Die IEA-Zahlen stehen mit ihrer besorgniserregenden Prognose nicht allein da. Noch düsterer tönen die Vorhersagen eines Berichts des Erdölgiganten BP. In der jüngsten Ausgabe seines jährlich erscheinenden Ausblicks unter dem Titel Energy Outlook kam der britische Konzern zu dem Schluss, dass das Pariser 2-Grad-Ziel verfehlt werden dürfte - trotzt voraussichtlich höherer Energieeffizienz und eines stark abnehmenden Anteils fossiler Energieträger am globalen Primärenergiebedarf.

Energieverbrauch würde weiterhin zu schnell ansteigen …

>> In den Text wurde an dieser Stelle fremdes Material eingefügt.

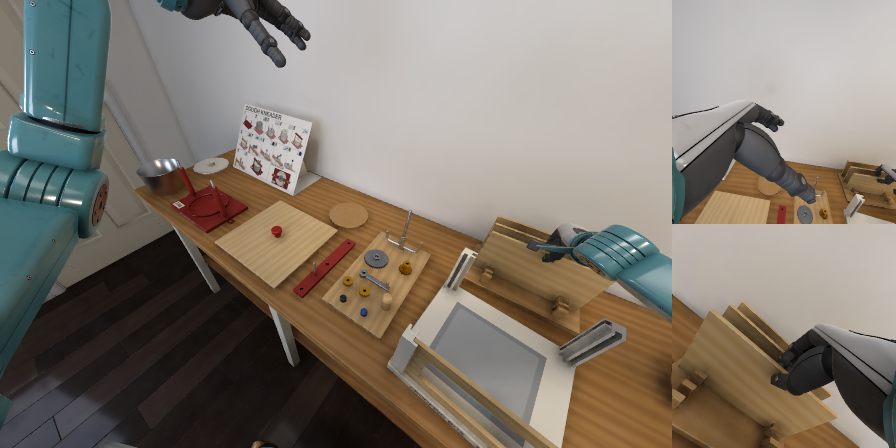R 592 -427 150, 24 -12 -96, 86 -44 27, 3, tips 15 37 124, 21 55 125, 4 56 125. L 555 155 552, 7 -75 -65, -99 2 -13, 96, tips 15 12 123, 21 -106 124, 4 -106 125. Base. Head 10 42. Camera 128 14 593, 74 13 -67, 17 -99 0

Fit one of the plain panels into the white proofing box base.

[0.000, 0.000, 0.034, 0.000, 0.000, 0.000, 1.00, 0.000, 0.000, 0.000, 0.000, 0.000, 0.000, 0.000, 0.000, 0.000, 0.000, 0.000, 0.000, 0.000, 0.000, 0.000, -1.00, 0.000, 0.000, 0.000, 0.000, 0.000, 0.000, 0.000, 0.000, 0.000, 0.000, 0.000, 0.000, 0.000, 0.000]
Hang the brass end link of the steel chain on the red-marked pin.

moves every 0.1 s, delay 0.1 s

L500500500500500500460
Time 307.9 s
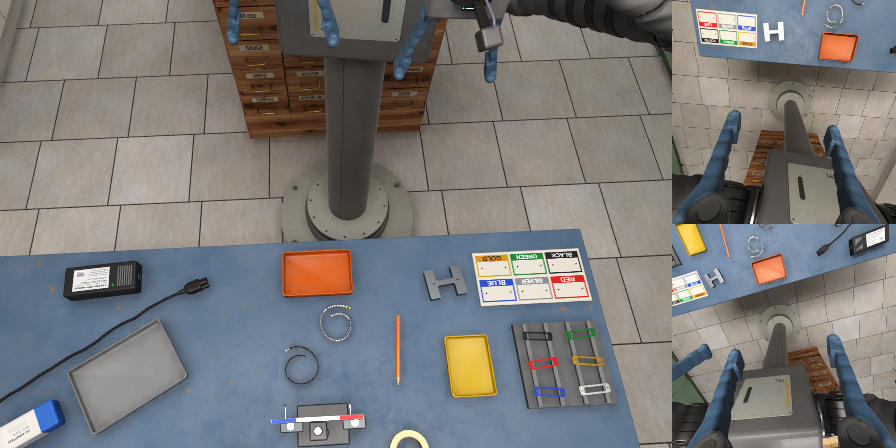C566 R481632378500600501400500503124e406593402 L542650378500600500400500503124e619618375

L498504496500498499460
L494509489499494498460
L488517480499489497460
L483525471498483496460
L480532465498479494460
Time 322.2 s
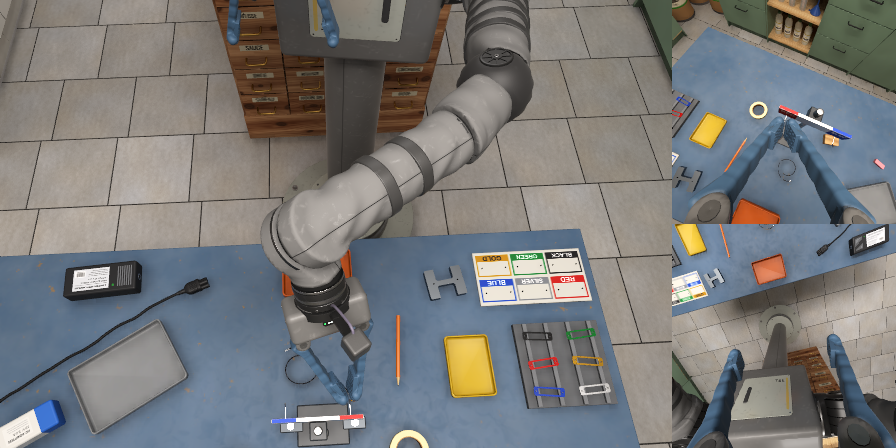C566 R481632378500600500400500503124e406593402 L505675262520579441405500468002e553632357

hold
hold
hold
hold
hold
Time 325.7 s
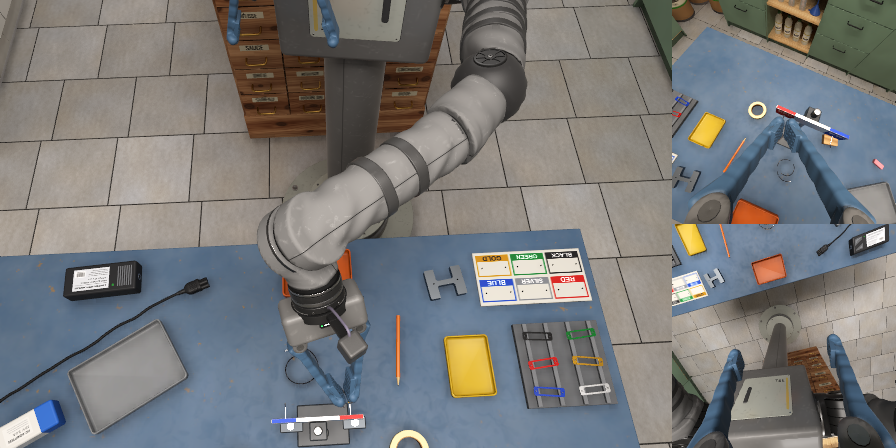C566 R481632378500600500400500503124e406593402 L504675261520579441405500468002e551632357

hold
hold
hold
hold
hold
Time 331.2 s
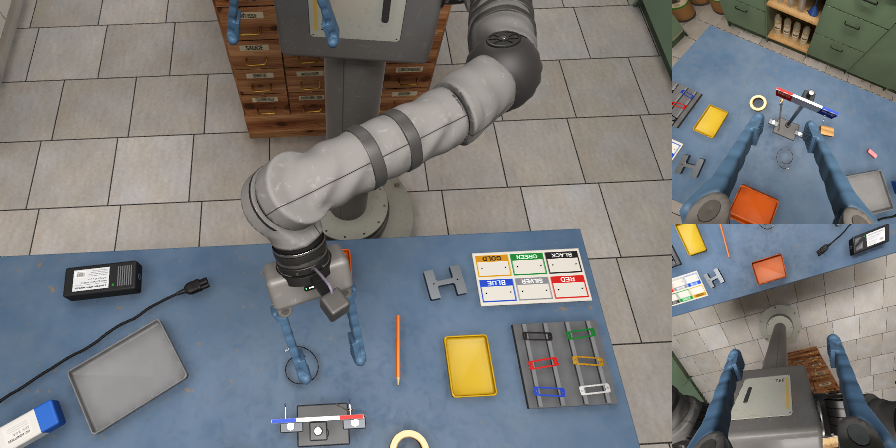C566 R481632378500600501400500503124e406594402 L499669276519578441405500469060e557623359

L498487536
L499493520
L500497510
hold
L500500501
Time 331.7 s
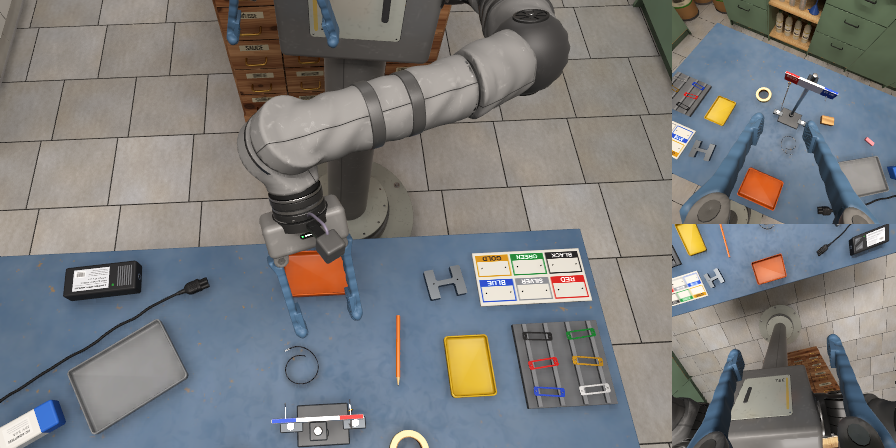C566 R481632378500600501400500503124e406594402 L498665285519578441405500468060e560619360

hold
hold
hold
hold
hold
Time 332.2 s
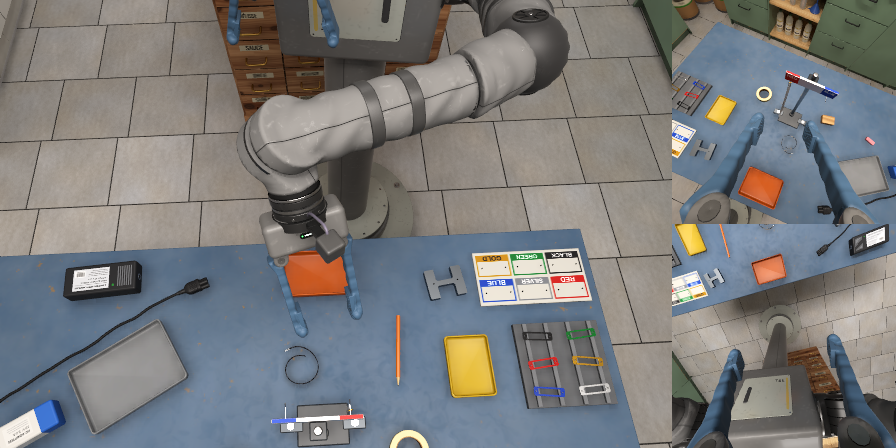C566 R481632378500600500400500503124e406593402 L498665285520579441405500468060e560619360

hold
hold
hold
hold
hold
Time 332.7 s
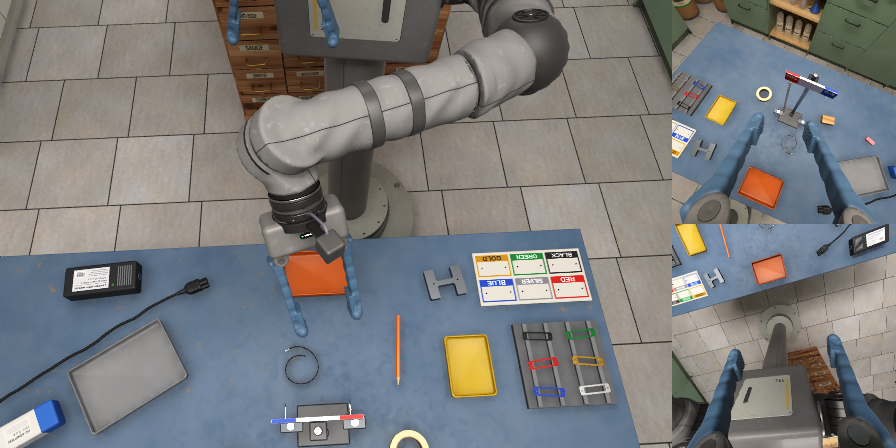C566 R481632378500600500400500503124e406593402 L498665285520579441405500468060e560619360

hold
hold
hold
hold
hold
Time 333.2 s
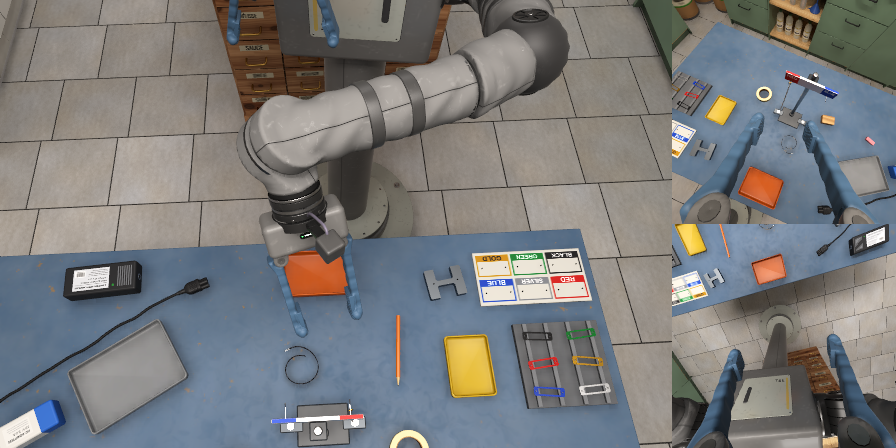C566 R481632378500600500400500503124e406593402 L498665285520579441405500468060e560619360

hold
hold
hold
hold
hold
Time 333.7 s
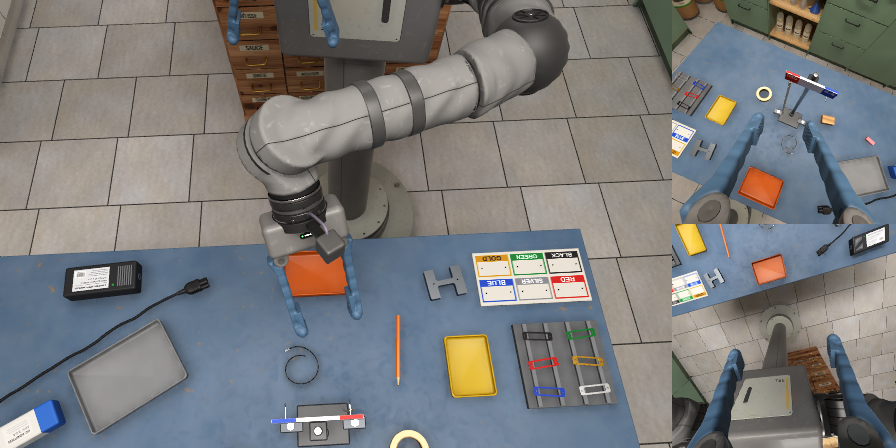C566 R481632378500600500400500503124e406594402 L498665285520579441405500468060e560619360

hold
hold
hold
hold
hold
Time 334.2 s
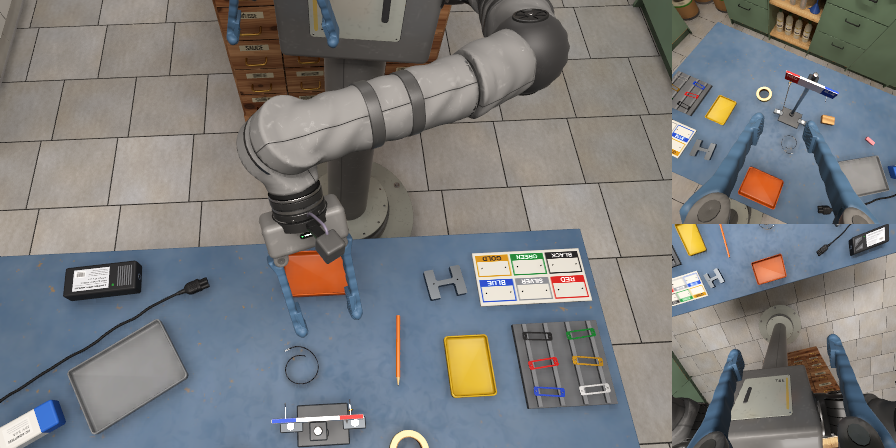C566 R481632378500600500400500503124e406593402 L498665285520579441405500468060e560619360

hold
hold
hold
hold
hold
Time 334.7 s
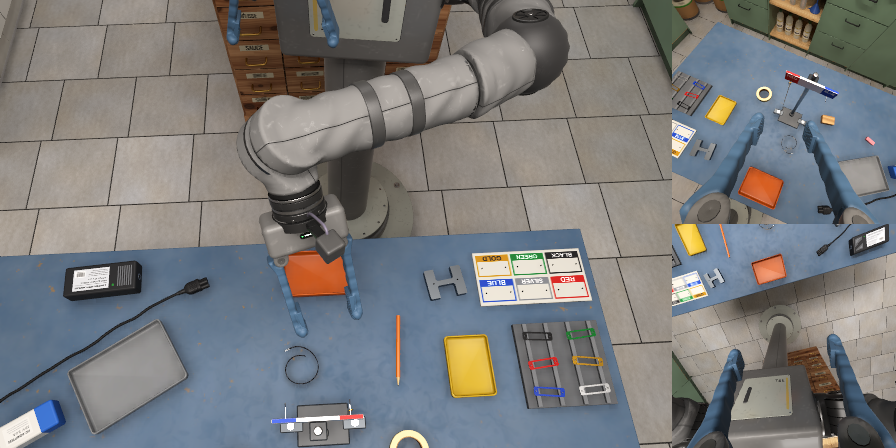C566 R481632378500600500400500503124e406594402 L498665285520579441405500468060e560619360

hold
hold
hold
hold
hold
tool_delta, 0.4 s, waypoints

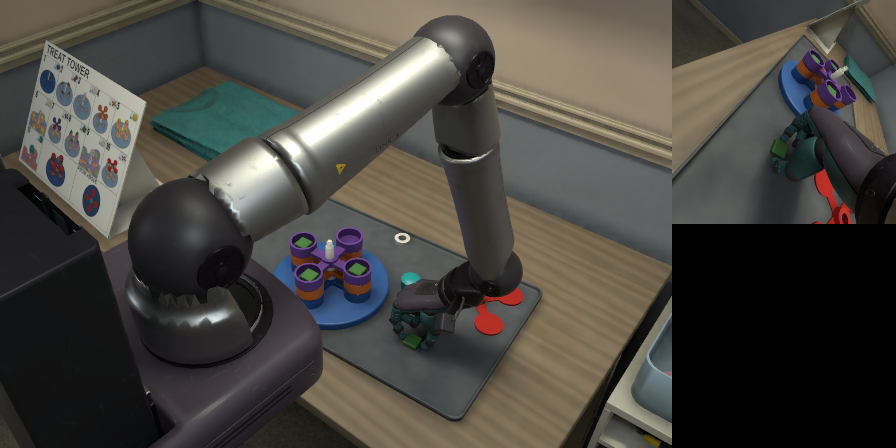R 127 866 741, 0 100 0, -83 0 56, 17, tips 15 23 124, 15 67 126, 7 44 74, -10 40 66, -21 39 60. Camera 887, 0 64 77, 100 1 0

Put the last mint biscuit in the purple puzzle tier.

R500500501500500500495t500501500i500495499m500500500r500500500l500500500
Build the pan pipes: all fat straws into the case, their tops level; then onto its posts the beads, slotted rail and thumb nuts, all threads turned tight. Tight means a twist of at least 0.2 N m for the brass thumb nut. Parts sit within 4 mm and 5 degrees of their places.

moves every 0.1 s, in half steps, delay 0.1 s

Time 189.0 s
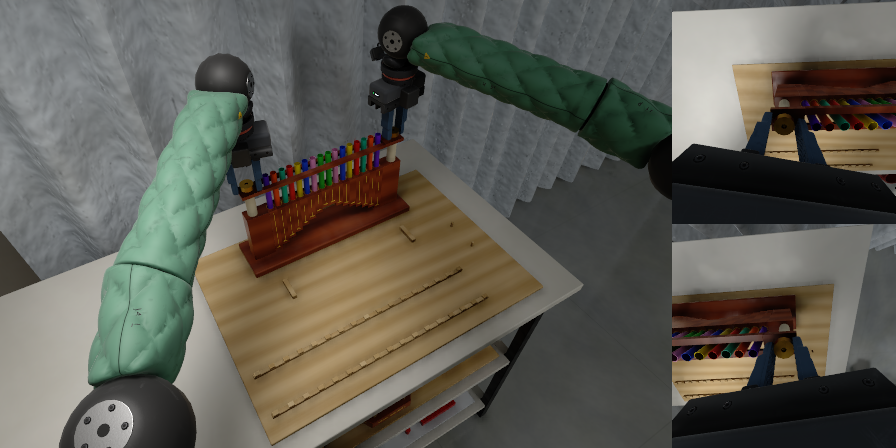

Der BP-Ausblick sagt zwar voraus, dass Erneuerbare mit einer Wachstumsrate von 7,6 Prozent pro Jahr am stärksten unter allen Energieträgern zulegen werden. Bis 2035 würde sich ihre Produktion vervierfachen. Die Fossilen würden aber mit einem Anteil von 75 Prozent im Jahr 2035 (Stand 2015: 86 Prozent) immer noch den Weltenergieverbrauch dominieren. Dabei wird laut BP vor allem Erdgas grosse Zuwächse verzeichnen und Kohle vom zweiten Platz der meist genutzten Energieträger verdrängen. Auch BP glaubt an eine Steigerung der Energieeffizienz. Der Bericht prognostiziert, dass der Primärenergiebedarf mit 1,3 Prozent wesentlich langsamer wachsen wird als die Weltwirtschaft, die in der gleichen Periode jährlich um 3,4 Prozent zulegen würde. Der totale Energieverbrauch würde sich demnach bis 2035 um 34 Prozent erhöhen. Mit dieser Zahl liegt die BP-Studie nicht allzu weit von den Zahlen der amerikanischen Energy Information Agency (EIA), welche bis 2040 eine Zunahme des Weltenergiebedarfs um 28 Prozent voraussagt.

…. oder nicht schnell genug abnehmen

Etwas optimistischer und dennoch auch nicht beruhigend stimmen die Zahlen aus einem Bericht des norwegischen Beratungsunternehmens DNV GL. Laut dessen «Energy Transition Outlook 2017» sollen Erneuerbare im Jahr 2050 die Hälfte des weltweiten Energiebedarfs abdecken. Der gesamte Energiekonsum soll zudem ab 2030 abflachen, sodass im Jahr 2050 auf dem Globus 430 Exajoule verbraucht werden – ein Anstieg von 7 Prozent in Bezug auf den heutigen Bedarf von rund 400 Exajoule. Durch einen Einbruch der Nachfrage nach Erdöl und den Aufstieg des weniger CO2-intensiven Erdgases sollen die energiebezogenen Treibhausgasemissionen bis zur Jahrhundertmitte halbiert werden. Die Reduktion wäre aber auch in diesem Fall unzureichend: Bereits im Jahr 2045 hätte die Menschheit das CO2-Budget aufgebraucht, das für die Abwendung eines irreversiblen Klimawandels bis 2100 zur Verfügung steht.